Experience Kjærgaard and the multilayeredness
Composer, pianist and associate professor Søren Kjærgaard completes his artistic research project ‘Multilayeredness in solo performance’ with a concert and a subsequent presentation at Rhythmic Music Conservatory, Wednesday February 28th from 17:00 - 20:00.
Composer Christian Blom and pianist and composer Jacob Anderskov will contribute to the critical dialogue following the presentation.
During his research, Søren Kjærgaard has looked into the multilayered and multidirectional potentials of solo piano improvisation. The work includes audio-visual documentation experimenting with different ways of listening and looking (back) into the creative process.
It is a highly explorative and experimental project that attempts to open up new ways of creating dynamic and dialogic circuits in the artistic practice by connecting the various stages of the process: the reflexive modes of play and the reflective modes before and after play. Kjærgaard has worked in-depth with questions of how one looks into these modes and how one keeps attuned to the nuances between them.

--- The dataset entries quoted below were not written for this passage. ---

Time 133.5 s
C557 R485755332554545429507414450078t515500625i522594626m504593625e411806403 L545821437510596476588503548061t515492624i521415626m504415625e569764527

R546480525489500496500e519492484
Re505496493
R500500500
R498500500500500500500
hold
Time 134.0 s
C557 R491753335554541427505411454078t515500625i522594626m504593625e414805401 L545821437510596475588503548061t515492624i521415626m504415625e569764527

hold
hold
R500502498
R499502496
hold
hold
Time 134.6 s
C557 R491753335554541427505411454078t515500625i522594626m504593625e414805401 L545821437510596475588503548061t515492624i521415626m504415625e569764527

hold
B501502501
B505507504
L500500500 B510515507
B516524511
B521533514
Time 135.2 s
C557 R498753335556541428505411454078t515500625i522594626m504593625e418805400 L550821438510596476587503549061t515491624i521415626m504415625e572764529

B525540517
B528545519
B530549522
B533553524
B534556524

Developing the video keyboard
As a performer, Søren Kjærgaard is engaged in how he can open a differential field of potential within the natural limitations of the solo format. Through his own improvisational practice he researches on how this apparent solicity can be transformed into a dialogical situation of a manifold relations.

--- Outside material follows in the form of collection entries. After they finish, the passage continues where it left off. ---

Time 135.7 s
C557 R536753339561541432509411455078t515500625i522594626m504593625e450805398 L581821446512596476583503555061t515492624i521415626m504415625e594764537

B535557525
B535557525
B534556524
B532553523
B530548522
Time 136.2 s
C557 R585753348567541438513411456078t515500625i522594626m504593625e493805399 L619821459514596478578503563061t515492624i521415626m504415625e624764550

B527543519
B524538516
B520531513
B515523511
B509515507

During his research he also began to experiment with audio-visual sampling leading to the development of a new instrument, the video keyboard, made in collaboration with RMC-student, Gianluca Elia.
Through his performative practice as both a solo pianist and video keyboardist, Søren Kjærgaard has worked in different ways with the mobility of form and flexibility of structure by converging composed elements from an embodied practice into an improvisational situation of a more responsive immediacy.
Albums and videos
The project has resulted in a series of published works that are manifestations around the main field of focus, solo performance, displaying different variations on the core questions of the research: How can one work with multilayeredness as a solo performer through a dynamic and dialogic interaction with ones own materials and ideas? And how can this be unfolded in a performative field between the compositional and the improvisational?
The works include three upcoming album releases, joined by a series of audio-visual Studies For Video Keyboard released as videos on Vimeo.
‘Multilayeredness in solo performance’ has been supported by the Danish Ministry of Culture grant for artistic research.